(536f) Mechanical Behavior and Properties of Graphene Nanomeshes

Hu, L., University of Massachusetts Amherst
Chen, M., University of Massachusetts, Amherst
Ramasubramaniam, A., University of Massachusetts Amherst
Maroudas, D., University of Massachusetts Amherst

Graphene nanomeshes (GNMs) are graphene-based metamaterials consisting of a periodic arrangement of nano-scale holes or pores in the graphene lattice with neck widths less than 10 nm, mimicking dense arrays of ordered nanoribbons.  Optimal design of GNMs toward enabling a broad range of technological applications requires the establishment of rigorous structure-property-function relationships in such engineered graphene nanostructures.
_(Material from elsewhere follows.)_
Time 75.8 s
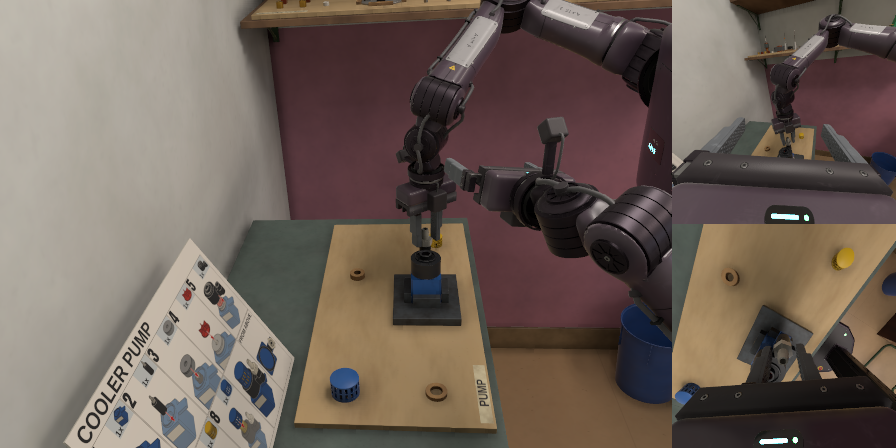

In this presentation, we report the results of a systematic computational study on the mechanical behavior and mechanical properties of GNMs based on molecular-statics and molecular-dynamics simulations of uniaxial tensile deformation tests using a reliable bond-order interatomic interaction potential.  Both the mechanical properties and the dynamical response to mechanical loading are determined as a function of the nanomesh architecture, namely, the lattice arrangement of the pores, as well as of the pore morphology, pore size, material density, and pore edge passivation.  To examine effects of pore morphology, we have studied both circular and elliptical pores, varying the ratio of the lengths of the major and minor axes in the elliptical pore shapes.  To examine effects of pore edge passivation, we have studied GNMs with both unpassivated and hydrogen-terminated pore edges.  For the numerous GNM structures examined, elastic moduli are computed and stress-strain curves are generated, which are used to determine the ultimate tensile strength, fracture strain, and toughness as a function of the GNM architectural, morphological, and physicochemical parameters listed above.  The structural responses of the GNMs during their deformation and fracture in the simulated mechanical deformation tests are analyzed in detail and the underlying mechanisms are characterized systematically.  We find that the GNM mechanical behavior undergoes a transition as the GNM density decreases, determine the critical density for the transition, and derive the dependence of this critical density on pore morphology and hydrogen pore edge termination.